You have full access to this open access chapter, Download conference paper PDF
Similar content being viewed by others
Keywords
1 Introduction
The historical heritage largely contributes to the culture of each country around the world. This legacy generally appears as historical documents or ancient maps where graphical elements are often present. In this paper, we more specifically take interest in specific graphical documents named linguistic maps. Those maps transcribe the way a language is spoken in each area and help to understand the evolution of the language over time. In our research, we consider the Linguistic Atlas of France (ALF)Footnote 1 which is an atlas created between 1896 and 1900, then printed and published between 1902 and 1910. The ALF is an influential dialect atlas which presents an instantaneous picture of the dialect situation of France at the end of the 19th century, published in 35 booklets, bringing together in 13 volumes, which represents 1920 geolinguistic maps. The Swiss linguist Jules Gilliéron and the French businessman Edmond Edmont carry out the surveys for the ALF by travelling by rail, car and on foot through the 639 survey points of the Gallo-Romanic territory to spread the investigations as widely as possible. Thanks to its data homogeneously transcribed using the Rousselot-Gilliéron alphabet and published in a raw form on its maps, the ALF can be assimilated to a first-generation atlas which gathers more than one million reliable lexical data, which inspired many other linguistic atlas in Europe.

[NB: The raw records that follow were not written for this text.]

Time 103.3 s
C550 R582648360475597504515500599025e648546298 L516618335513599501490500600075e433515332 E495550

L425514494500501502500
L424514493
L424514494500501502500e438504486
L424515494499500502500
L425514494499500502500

The ALF maps are mainly composed of four kinds of information: names of French departments (always surrounded by a rectangle), survey point numbers (identification of a city where a survey has been done), words in phonetics (pronunciation of the word written in Rousselot-Gilliéron phonetic alphabet), and borders. An illustration of these components is given in Fig. 1. Note that each map gather the different pronunciations of a given word in a single map. For example, the Fig. 1 represents a sample of the map made for the word “balance”.

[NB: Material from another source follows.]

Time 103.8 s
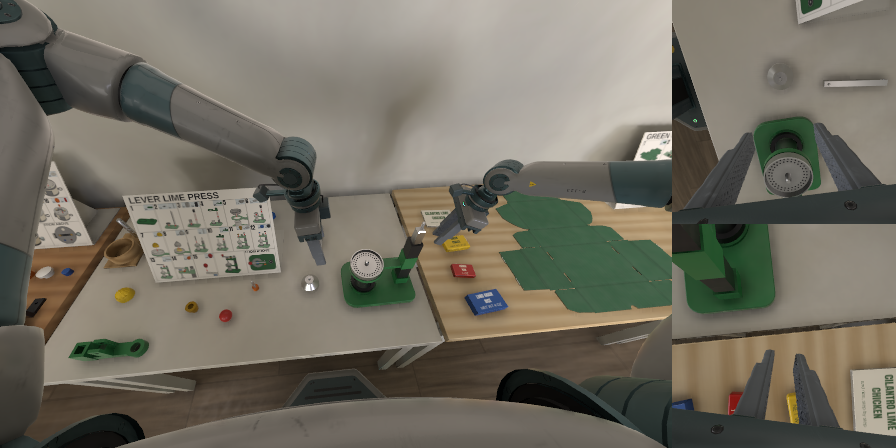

Our research aims at automatically extracting the ALF information and generating maps with selected elements (currently, this process is done manually and it takes weeks to build a single map). In a previous work [5], we proposed to separate each type of information into layers (see Fig. 1) in order to prepare data for a subsequent analysis. Based on these results, this paper focus on the classification of characters in the phonetic layer.
2 Dataset Specifications
Edmond Edmont and Jules Gilliéron use in the ALF the phonetic notation developed and broadcast by Abbé Rousselot and Jules Gilliéron himself. The conventions that define the Rousselot-Gilliéron alphabet are recorded in the “Revue des patois gallo-romans (no. 4 1891, p. 5–6)” and repeated in the maps intelligence notice that accompanies the ALF. This alphabet is mainly made up of the letters of the Gallo-Roman languages (like French), on which diacritics (accents and notations) may be placed to symbolize more faithfully the way of pronouncing this letter or a part of the word (lemma). There are 1920 maps in the ALF which have all been written uniformly with the Rousselot-Gilliéron alphabet for the transcription of phonetic words. The Fig. 2 shows an example of a word transcribed into phonetic.
An inventory of the different characters used on all the maps has been made. The protocol used was to insert a character as new in the inventory if the diacritic was different. The superposition of diacritics being possible, for a given basic character (a, e, ...), the number of variations of some characters can be important. For example, the basic character “e” offers a range of 60 variations. Each variation is considered as a character of the inventory. From this inventory, a dataset has been created. It consists of an image of each character of the inventory found in the ALF maps. We chose to extract only one image per character because finding one representation of some specific characters, among the 1920 maps, is quite complex. Finding a second representation would have required a lot of effort. To date, there is no search tool within the maps, so the work has been done manually. This work brought together a collection of 251 different characters images (181 vowels, 61 consonants, 9 legend symbols) (Fig. 3).
Note that in this alphabet, 389 characters have been listed, but only 251 of them were found printed on the various maps. The images (from this dataset) have been extracted directly from the maps, which also bring a lot of noise to them. Indeed, noises are either related to the maps (textures degradations like holes, ink smudges, partially erased or slightly rotated characters) or created when scanning them (artifacts, low resolution, blur). This is why our dataset is a reduced dataset that shows wide disparities of low image quality (Fig. 4).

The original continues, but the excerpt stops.